本裁判確定の日から参年間右刑の執行を猶予する。

押収に係る手斧(検乙第一号)出刃庖丁(検乙第二号)は之を没収する。

訴訟費用は全部被告人の負担とする。

理由

玉置弁護人の控訴理由第二点について。

弁護人は原審が守山(村尾)艶子に対する副検事の供述調書を証拠に採用したのは違法であると主張するけれども同調書は刑事訴訟法第三百二十一条第一項の「被告人以外の者の供述を録取した書面で供述者の署名」があり且つ同項第二号の「検察官の面前における供述を録取した書面」である。

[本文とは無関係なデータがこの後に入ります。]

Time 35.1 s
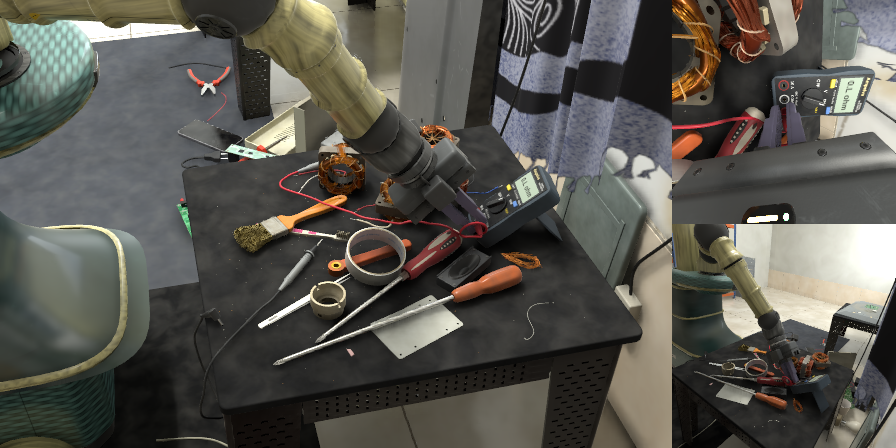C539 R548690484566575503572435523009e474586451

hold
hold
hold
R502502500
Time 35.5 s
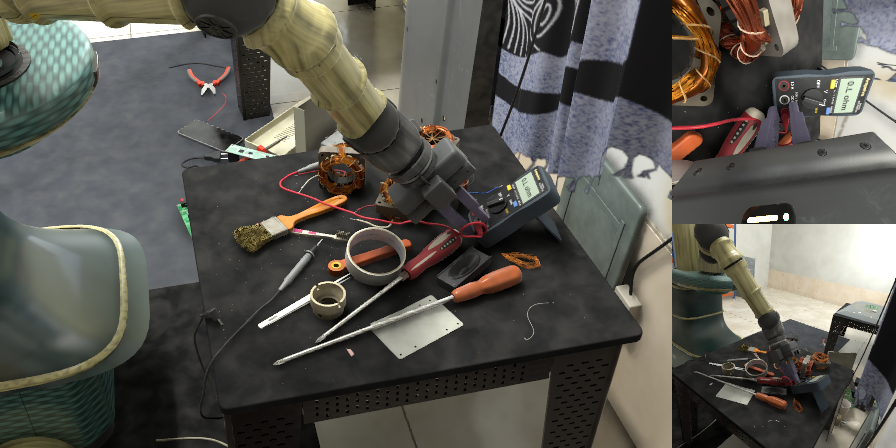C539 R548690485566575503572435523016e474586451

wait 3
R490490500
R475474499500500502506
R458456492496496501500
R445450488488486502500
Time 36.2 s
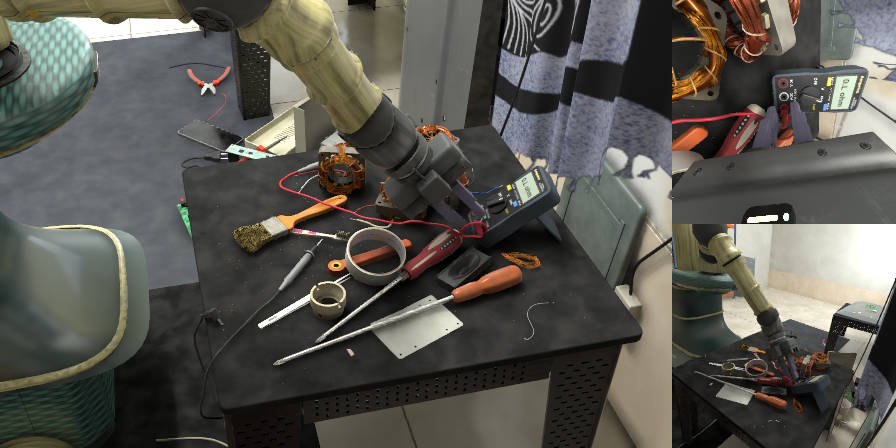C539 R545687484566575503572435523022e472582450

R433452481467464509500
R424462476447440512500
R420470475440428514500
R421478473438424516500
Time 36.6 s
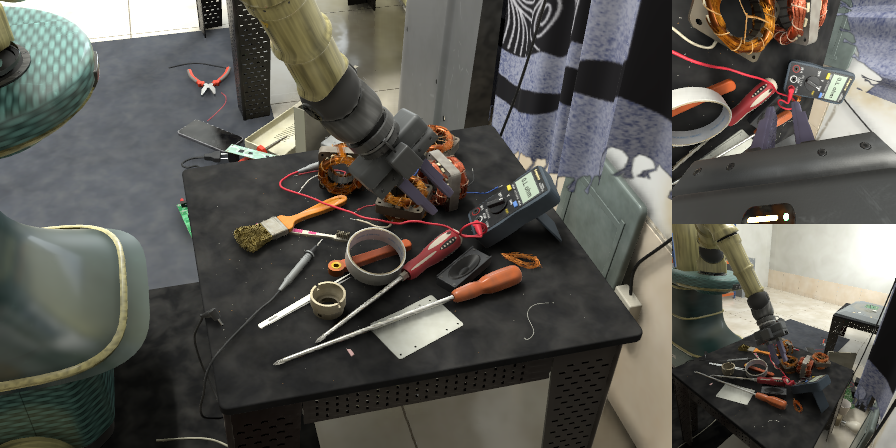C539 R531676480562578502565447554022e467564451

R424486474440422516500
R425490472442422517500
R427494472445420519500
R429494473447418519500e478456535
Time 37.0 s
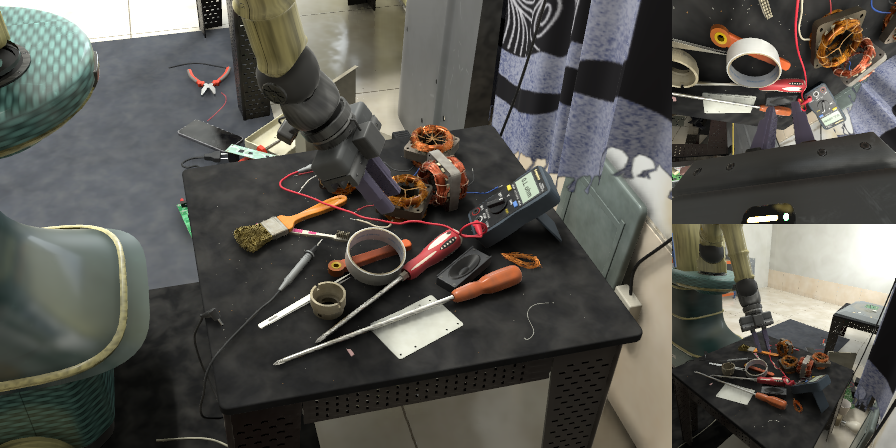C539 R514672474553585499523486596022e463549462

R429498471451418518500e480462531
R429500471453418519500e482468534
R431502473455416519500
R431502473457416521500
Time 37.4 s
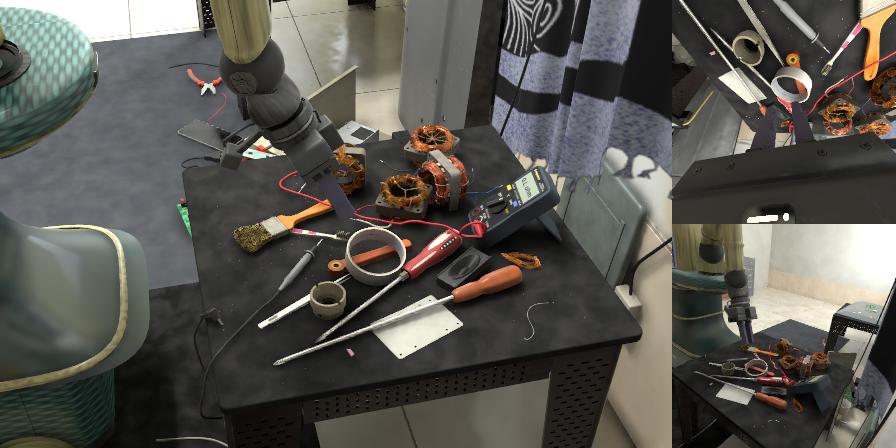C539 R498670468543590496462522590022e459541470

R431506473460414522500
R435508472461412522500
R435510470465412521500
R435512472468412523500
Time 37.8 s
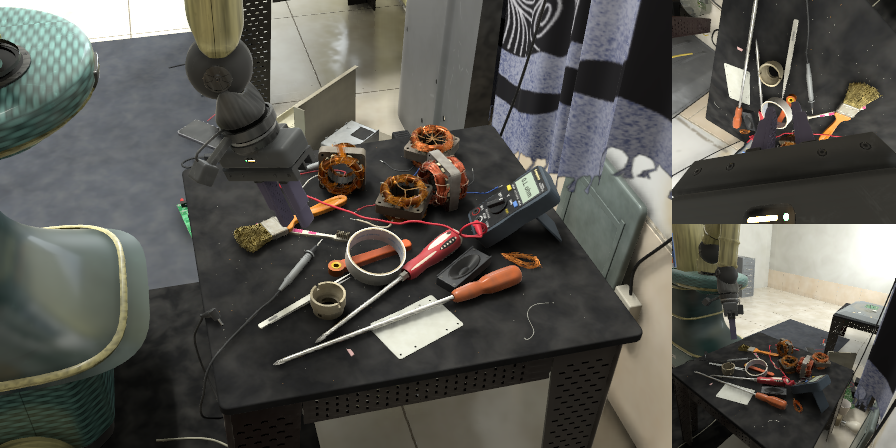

而して記録によれば公判準備のため検証現場においてなされた原審裁判所の同人に対する証人尋問調書とその内容が実質的に異なつておるのである。しかも右尋問は今や父が殺人犯人として起訴せられた後においてその犯行現場で且つ父の面前でなされているのである。子は父のためにかくすことは人情の自然である。かかる情況の下に証人から真実の供述が求められると考える弁護人の所論は皮相の見解である。むしろ犯行直後検査官が静かに右証人を只一人取調べ証人をいたわりつゝ被害者となつた母に対する証人の愛情に訴えてその供述を求めた本件供述調書こそ真実を語れるものであり、同号の「公判準備における供述よりも前の供述を信用すべき特別の情況存するとき」に該当するものと言わねばならない。